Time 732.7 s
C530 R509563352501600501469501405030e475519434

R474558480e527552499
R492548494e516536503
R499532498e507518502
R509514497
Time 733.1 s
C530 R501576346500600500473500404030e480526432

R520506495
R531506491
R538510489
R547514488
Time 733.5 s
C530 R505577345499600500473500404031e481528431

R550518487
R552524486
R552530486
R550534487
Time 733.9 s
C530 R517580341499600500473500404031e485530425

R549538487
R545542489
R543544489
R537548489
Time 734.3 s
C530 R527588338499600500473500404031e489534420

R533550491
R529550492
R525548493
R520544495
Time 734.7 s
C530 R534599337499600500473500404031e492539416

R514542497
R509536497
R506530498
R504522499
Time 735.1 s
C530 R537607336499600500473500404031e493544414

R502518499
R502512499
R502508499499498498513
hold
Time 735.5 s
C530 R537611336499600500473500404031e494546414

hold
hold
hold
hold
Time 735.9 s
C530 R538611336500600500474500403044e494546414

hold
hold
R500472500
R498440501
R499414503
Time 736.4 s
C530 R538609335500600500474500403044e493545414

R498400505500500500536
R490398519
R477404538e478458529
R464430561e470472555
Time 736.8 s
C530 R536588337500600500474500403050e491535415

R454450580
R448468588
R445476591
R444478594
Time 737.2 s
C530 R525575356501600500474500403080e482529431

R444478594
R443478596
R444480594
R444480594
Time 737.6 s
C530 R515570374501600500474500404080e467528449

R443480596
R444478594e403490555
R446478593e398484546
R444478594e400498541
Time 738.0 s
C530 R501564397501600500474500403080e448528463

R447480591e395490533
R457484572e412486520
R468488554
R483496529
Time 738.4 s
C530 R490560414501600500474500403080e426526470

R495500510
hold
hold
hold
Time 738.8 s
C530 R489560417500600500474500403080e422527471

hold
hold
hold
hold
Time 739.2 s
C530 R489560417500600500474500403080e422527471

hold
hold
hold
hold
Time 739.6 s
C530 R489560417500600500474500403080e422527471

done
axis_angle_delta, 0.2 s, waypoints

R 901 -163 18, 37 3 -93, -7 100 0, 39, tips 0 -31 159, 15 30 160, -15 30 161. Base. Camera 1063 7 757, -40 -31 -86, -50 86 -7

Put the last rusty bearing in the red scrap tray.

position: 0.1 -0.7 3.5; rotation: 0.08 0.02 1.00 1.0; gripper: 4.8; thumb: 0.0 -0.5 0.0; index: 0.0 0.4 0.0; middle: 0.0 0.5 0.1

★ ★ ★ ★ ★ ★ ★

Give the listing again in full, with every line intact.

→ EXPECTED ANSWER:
Time 732.7 s
C530 R509563352501600501469501405030e475519434

R474558480e527552499
R492548494e516536503
R499532498e507518502
R509514497
Time 733.1 s
C530 R501576346500600500473500404030e480526432

R520506495
R531506491
R538510489
R547514488
Time 733.5 s
C530 R505577345499600500473500404031e481528431

R550518487
R552524486
R552530486
R550534487
Time 733.9 s
C530 R517580341499600500473500404031e485530425

R549538487
R545542489
R543544489
R537548489
Time 734.3 s
C530 R527588338499600500473500404031e489534420

R533550491
R529550492
R525548493
R520544495
Time 734.7 s
C530 R534599337499600500473500404031e492539416

R514542497
R509536497
R506530498
R504522499
Time 735.1 s
C530 R537607336499600500473500404031e493544414

R502518499
R502512499
R502508499499498498513
hold
Time 735.5 s
C530 R537611336499600500473500404031e494546414

hold
hold
hold
hold
Time 735.9 s
C530 R538611336500600500474500403044e494546414

hold
hold
R500472500
R498440501
R499414503
Time 736.4 s
C530 R538609335500600500474500403044e493545414

R498400505500500500536
R490398519
R477404538e478458529
R464430561e470472555
Time 736.8 s
C530 R536588337500600500474500403050e491535415

R454450580
R448468588
R445476591
R444478594
Time 737.2 s
C530 R525575356501600500474500403080e482529431

R444478594
R443478596
R444480594
R444480594
Time 737.6 s
C530 R515570374501600500474500404080e467528449

R443480596
R444478594e403490555
R446478593e398484546
R444478594e400498541
Time 738.0 s
C530 R501564397501600500474500403080e448528463

R447480591e395490533
R457484572e412486520
R468488554
R483496529
Time 738.4 s
C530 R490560414501600500474500403080e426526470

R495500510
hold
hold
hold
Time 738.8 s
C530 R489560417500600500474500403080e422527471

hold
hold
hold
hold
Time 739.2 s
C530 R489560417500600500474500403080e422527471

hold
hold
hold
hold
Time 739.6 s
C530 R489560417500600500474500403080e422527471

done
axis_angle_delta, 0.2 s, waypoints

R 901 -163 18, 37 3 -93, -7 100 0, 39, tips 0 -31 159, 15 30 160, -15 30 161. Base. Camera 1063 7 757, -40 -31 -86, -50 86 -7

Put the last rusty bearing in the red scrap tray.

position: 0.1 -0.7 3.5; rotation: 0.08 0.02 1.00 1.0; gripper: 4.8; thumb: 0.0 -0.5 0.0; index: 0.0 0.4 0.0; middle: 0.0 0.5 0.1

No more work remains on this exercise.